Here is what I have learned that might help?

All the import 15” planers from 70’s till ~90’s were made only 2-3 Taiwan based companies. They still make the same designs today with minor improvements. These same companies even have plants in China making same planers, at least until the China tariffs hit. Regardless, it doesn’t matter if it is an old Jet, PowerMatic, Delta, General, etc; they are all sort of clones of each other. For most part they all use the same fastener sizes, bearings, shaft diameters, and blades. There can be major differences inside the gear box, motors, electrical, and many things below the cutter head (like fixed or moving tables). But even those are same within same vintage across different brands that have same specifications.

If you need parts for your Buffalo planer, you can get them from Grizzly, Delta, or Jet/Powermatic pretty easy. Only need right OEM PN! Hard part is making sure you use the OLD discontinued machine model number and parts lists to ensure you get right vintage parts. :)

Since you seem to have cutter head that uses springs and not jack screws for height adjustment; you will need to find manual for one of older planers that uses the same configuration.

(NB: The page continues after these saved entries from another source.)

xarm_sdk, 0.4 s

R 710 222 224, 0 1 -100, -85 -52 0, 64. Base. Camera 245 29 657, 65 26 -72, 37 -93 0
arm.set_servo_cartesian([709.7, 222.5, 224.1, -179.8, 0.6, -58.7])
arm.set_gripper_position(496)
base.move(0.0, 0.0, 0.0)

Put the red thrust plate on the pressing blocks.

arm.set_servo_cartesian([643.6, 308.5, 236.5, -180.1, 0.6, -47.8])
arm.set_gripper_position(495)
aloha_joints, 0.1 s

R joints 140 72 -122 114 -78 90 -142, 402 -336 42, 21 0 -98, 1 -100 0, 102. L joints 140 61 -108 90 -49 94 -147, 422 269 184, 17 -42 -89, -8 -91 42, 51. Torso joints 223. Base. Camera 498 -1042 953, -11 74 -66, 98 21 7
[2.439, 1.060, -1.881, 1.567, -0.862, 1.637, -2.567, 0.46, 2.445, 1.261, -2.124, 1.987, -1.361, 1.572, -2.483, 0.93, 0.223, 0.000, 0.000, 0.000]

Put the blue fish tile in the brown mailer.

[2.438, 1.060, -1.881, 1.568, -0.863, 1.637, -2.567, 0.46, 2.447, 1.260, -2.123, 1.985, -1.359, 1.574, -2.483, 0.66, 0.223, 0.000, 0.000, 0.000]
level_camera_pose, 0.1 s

I know the current Grizzly G0453 & Delta DC-380 (M3 22-675, 22-680, 22-681) all use jack screws for blade height. My experience is limited, not sure about an OLD G0453 or any other mfg or models I am guessing this might be from Jet or Powermatic (WMH group)?
Hmm, wait I found an old manual for G0550/G0551 in my folders, and it uses springs to lift blades! TaDa!

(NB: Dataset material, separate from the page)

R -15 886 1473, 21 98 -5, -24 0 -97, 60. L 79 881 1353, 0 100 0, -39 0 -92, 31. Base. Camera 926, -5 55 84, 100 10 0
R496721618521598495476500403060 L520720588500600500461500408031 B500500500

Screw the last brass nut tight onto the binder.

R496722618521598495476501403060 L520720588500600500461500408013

As far as setting blade height: Use the manual from any similar clone to set your blades. The exact height of blade has an acceptable range. I have seen manual specify everything from 0.049 to 0.062 (several 1.5mm or 0.06). They key to blade height is making sure your feed rollers and chip breaker are all set based on height of blades. So if you use different blade setting height, just have to adjust the other heights. IME – I have compared an old Delta blade jig to new Grizzly and 1990’s Powermatic. They were all within a couple thousandth’s of each other.

You will need to make gauge blocks, or use indicator to set all the planer heights. Suggest you might want to read this blog for some help. https://www.lumberjocks.com/CaptainKlutz/blog/129293

Regardless, should still be able to get blade jig for G0550 from Grizzly, which would be my guess on right one for your machine? If you machine has movable lower table, then you might need to find Jet/Powermatic model that matches better for more exact parts match? My guess is all with same config from that time period, all came from same mfg, and all use same size parts?

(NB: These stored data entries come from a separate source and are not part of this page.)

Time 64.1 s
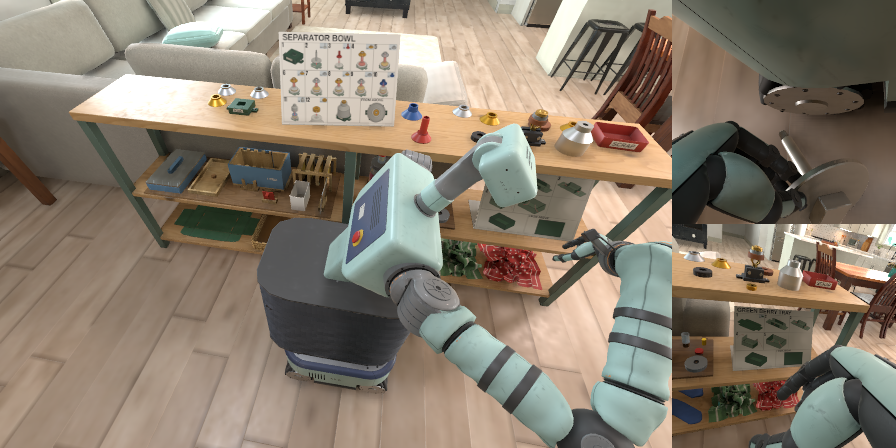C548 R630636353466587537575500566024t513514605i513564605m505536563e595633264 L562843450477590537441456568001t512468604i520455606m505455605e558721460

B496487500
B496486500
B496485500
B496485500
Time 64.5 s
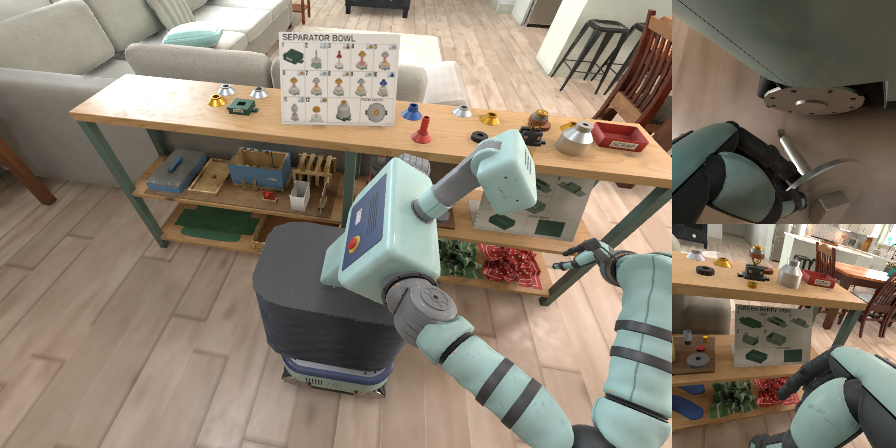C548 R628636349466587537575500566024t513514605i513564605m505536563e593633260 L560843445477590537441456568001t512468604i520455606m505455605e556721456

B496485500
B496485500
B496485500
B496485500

If you have already bought the generic magnetic blade setting gauge, need to check your size. There are large diameter versions, and smaller diameter version. The small is still just a little big for most 15” planers, but you can use them. They require that you remove the chip breaker to let the both legs reach the roller. Chip breaker is supported on two rods, the height setting one (closet to cutter head) is easily removed from end. Once remove the chip breaker springs and height set rod, you rotate the chip breaker up out of way, and use the generic dial indicator blade jig.

Hope this helps fix your machine?

Remember, everything you read on internet can be wrong. My apologies in advance, if you find my assumptions above to be incorrect. They have been true for me in past.

Cheers!

-- I'm an engineer not a woodworker, but I can randomly find useful tools and furniture inside a pile of lumber!